子どもの「目標に向かって努力する力」を育む方法とは
子どもの集中力や執着心、負けず嫌いを含めた「ひとつのことをやり抜くために努力する姿勢」を育むにはどうすればいいのでしょうか。
家庭で親御さんができることについて考えてみました。
もう少しがんばればできそうだ、という予感
大人もそうですが、子どもの場合は特に、遠すぎる目標に向かって努力することはむずかしいものです。
でも、「もうちょっとだけがんばれば、できそうだ」という肯定的な成功の予感の範囲内なら、がんばれるのではないでしょうか。
大人でも、つらい仕事を続けることができるのは、誰かが何らかの形で自分の努力を認めてくれるからですね。
そこには、「このまま続けていれば、自分ならきっとできるはず」という自信も必要です。
子どもならなおさら、この自信が必要になります。
たとえば中学受験を考えている場合、塾に入っても成績が思うように伸びないと「自分にはできない」とつまずいてしまうこともあります。
そんなときにもへこたれず、あきらめない強さと「目標に向かって努力する力」を育むために、親ができることはあるのでしょうか。
お母さんのニコニコ顔が必要
子どもの自信を高めていくのに必要なのが、まずは、お母さんのニコニコ顔だと私は思います。

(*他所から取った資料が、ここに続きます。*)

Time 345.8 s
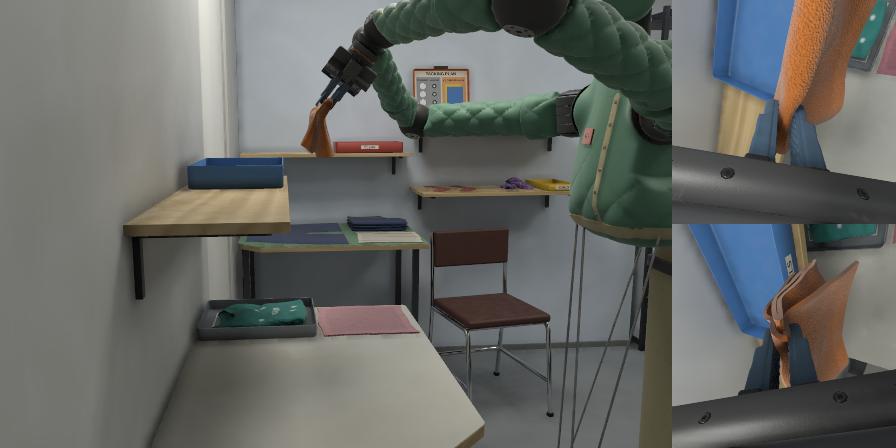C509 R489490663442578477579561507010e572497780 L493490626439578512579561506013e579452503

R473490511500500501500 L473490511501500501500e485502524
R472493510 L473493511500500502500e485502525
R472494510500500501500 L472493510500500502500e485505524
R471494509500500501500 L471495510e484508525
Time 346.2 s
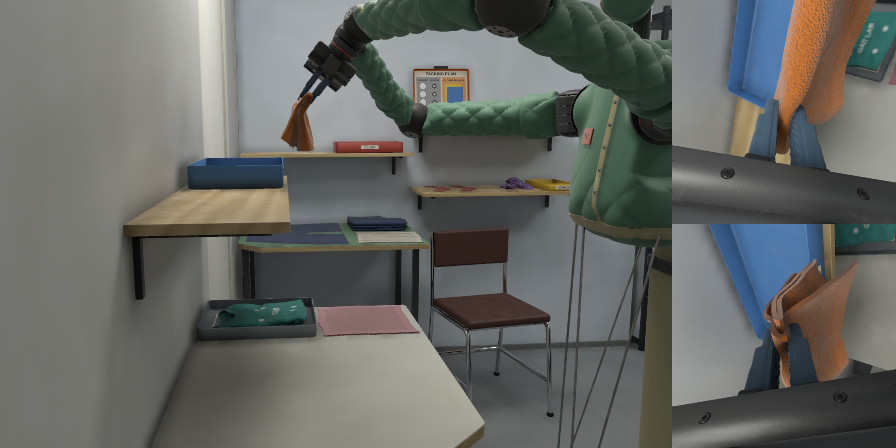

自分の努力に対して、身近な存在であるお母さんがいつでもニコニコ顔で迎えてくれたら、「これでいいんだ」と子どもは思えるはずです。
その経験は、「もっとお母さんの喜んでいる顔が見たい」という前向きな考えにつながります。
勉強を一生懸命したり、結果を出すことに、「やらされている」という感覚ではなく、自発的に取り組むことができるようになります。
そして、もし壁にぶつかったり、行き詰まったときに肝心なのは、子どもと一緒に大人も行き詰まってしまわないことです。
「どうしてできないの」と子どもを問いつめたり、「もっとがんばりなさい」と叱咤するのではなく、「どうしてできなかったんだろうね」と、まずは子どもの話を聞いてあげてください。
子どもが伸び悩んでいるときほど、親のおおらかさが必要になってきます。
走り続けるのではなく、ときには休んでみる
話をきいてみて、子どもが疲れていそうだったら、少し休ませればいいと思います。
塾の特訓だって、一度ぐらいなら思い切って休ませてもいいかもしれません。
私が家庭教師をしていて受ける相談のなかにも「これまで塾に通って受験勉強を続けてきたけど、成績が伸び悩んでいる。子どもも行き詰まっているようだ」というものが多くあります。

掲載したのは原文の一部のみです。